Emotional/social climate: I feel there’s a lot of emotional aggression out in society, and that is a major reason I spend a lot of time alone; I have no use for that. Also, I feel there is a lot of two things on opposite sides of the spectrum: coldness and forced “upbeatness”. I’ve noticed people, let’s say my neighbors in my apartment complex, are inconsistent in that one day they might smile or say hello and the next time won’t acknowledge me. Also I see a lot of forced upbeatness, often in consumer/business situations, but again it’s inconsistent like at a coffeehouse I go to the owners (a couple) are either over the top friendly or barely acknowledge me.
As for the upbeatness phenomenon, I can’t tolerate it whether it’s genuine or fake, that’s simply my bias. I feel that there is an intolerance of sadness, and people overcompensate by forcing upbeatness (especially during the Holidays).
I know that in “Emotional Genius” Karla says the two most despised emotions in this culture are fear and anger; I agree with fear, but I’d have to say sadness is more despised than anger. I think there is a lot of anger that is displayed by people trying to hide “soft” emotions like fear, sadness, shame. Typically men do that a lot, but I think women do it more often nowadays.
Karla
Good points, Keith!
I’m also seeing a lot of grief impairment, and yes, sadness isn’t being welcomed in. And boy is it needed!
And yeah, I’m seeing women doing a lot of anger over the top of their other emotions, and running away from sadness. Oof.

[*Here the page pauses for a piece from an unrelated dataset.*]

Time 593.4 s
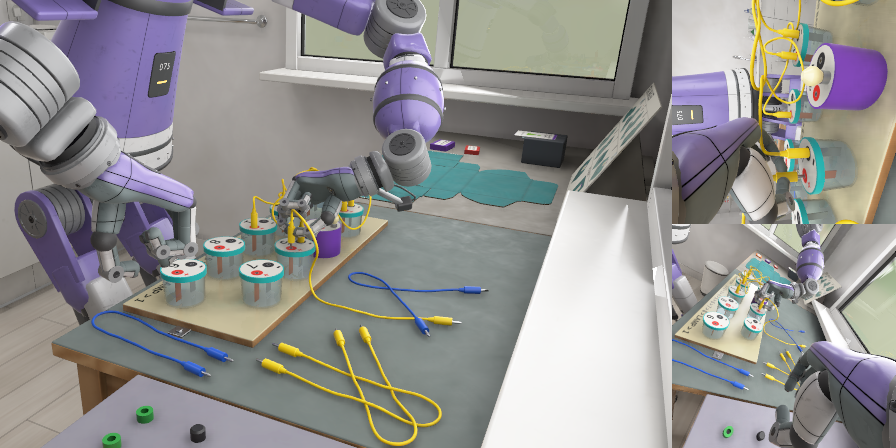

Grief and sadness are really important right now; they’ll bring the waters we need to travel into the new world and keep ourselves resilient.
Keith Bramstedt
Re: Grief impairment, or “upbeatness” as an over-compensation for covering up grief: I’ve been to several churches over the past year and a half: the Protestant church I used to attend, a Presbyterian church, Unitarian, Unity Church, Church of Religious Science, and the forced upbeatness is very noticeable at almost all these churches. Certainly some churchgoers are naturally upbeat, but they can’t all be. I wonder especially at the Christian churches, do some people feel God won’t love them if they’re sad? Or are churchgoers just worried about being rejected by others in their congregations for being sad?

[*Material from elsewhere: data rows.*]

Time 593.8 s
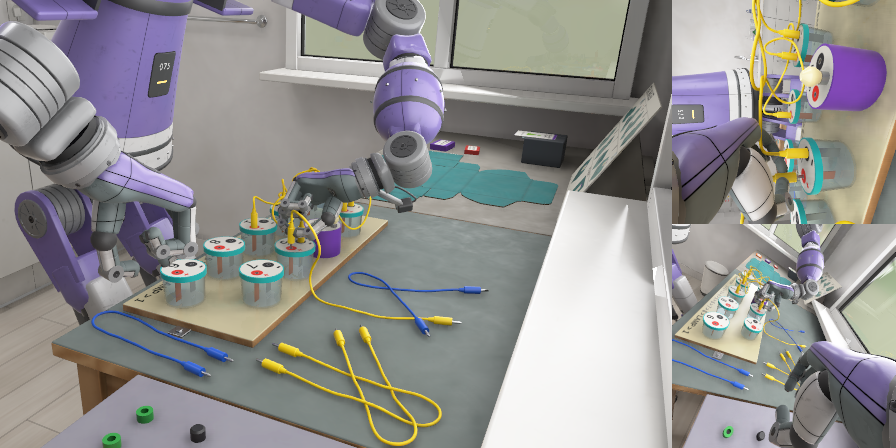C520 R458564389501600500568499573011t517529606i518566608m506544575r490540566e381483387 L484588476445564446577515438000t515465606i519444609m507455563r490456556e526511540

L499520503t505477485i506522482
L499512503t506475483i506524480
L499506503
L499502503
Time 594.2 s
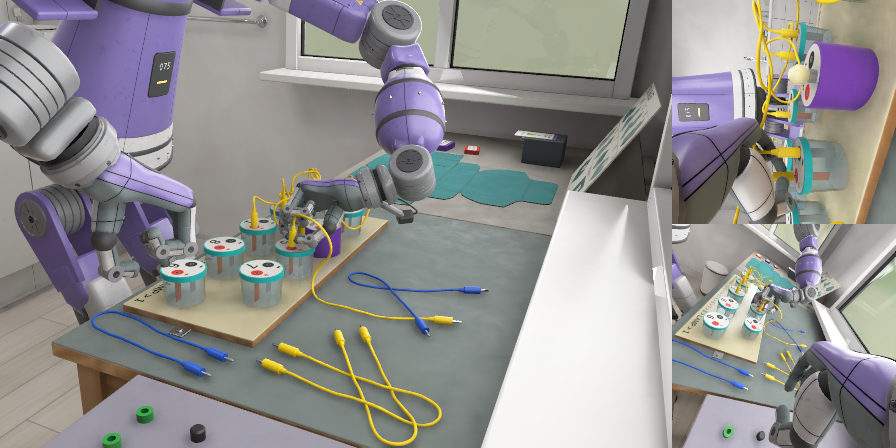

I’ve had the unfortunate label of “depression” for decades, and I know that traditionally Christians were taught that depression is a sin. Maybe that belief amongst Christians is not as cut and dry now, but I don’t think Christians (or other churches) are enlightened about depression and the fact that most depression sufferers are survivors of trauma.
Karla
I agree that sadness isn’t welcome in a lot of places, but how sad(!) that it isn’t welcome at church! I thought church was a place that people could bring their deep sorrows.
Guess not.
Keith Bramstedt
I can’t help but think of something I read years ago that stuck with me. I don’t remember where I read it or who said it, but he/she asserted that a lot of the stigma against depression (which is often unexpressed sadness/grief, right?) comes from Christianity. I’m beginning to think that’s true, especially knowing that traditionally Christians are taught that depression is a “sin” (That’s *real* compassionate….Would Jesus consider depression a sin?)
Tamarat
Great article! Thank you.
Jean-Charles Massé
Bonjour Karla, Il y a une régulation constante entre les émotions et les neurotransmetteurs dans le cerveau.Est-ce que l’absence de ces neurotransmetteurs empêcherait certaines personnes d’avoir de belles émotions durables et être heureux?
Karla
Bonne nuit, Jean-Charles,
Je m’excuse de ne pas parler Français.
Yes, the absence of certain neurotransmitters can make emotions more difficult to regulate. So can an overabundance of neurotransmitters. However, alongside medication and therapy, mindfulness practices can help people learn to regulate their emotions even in the presence of imbalance.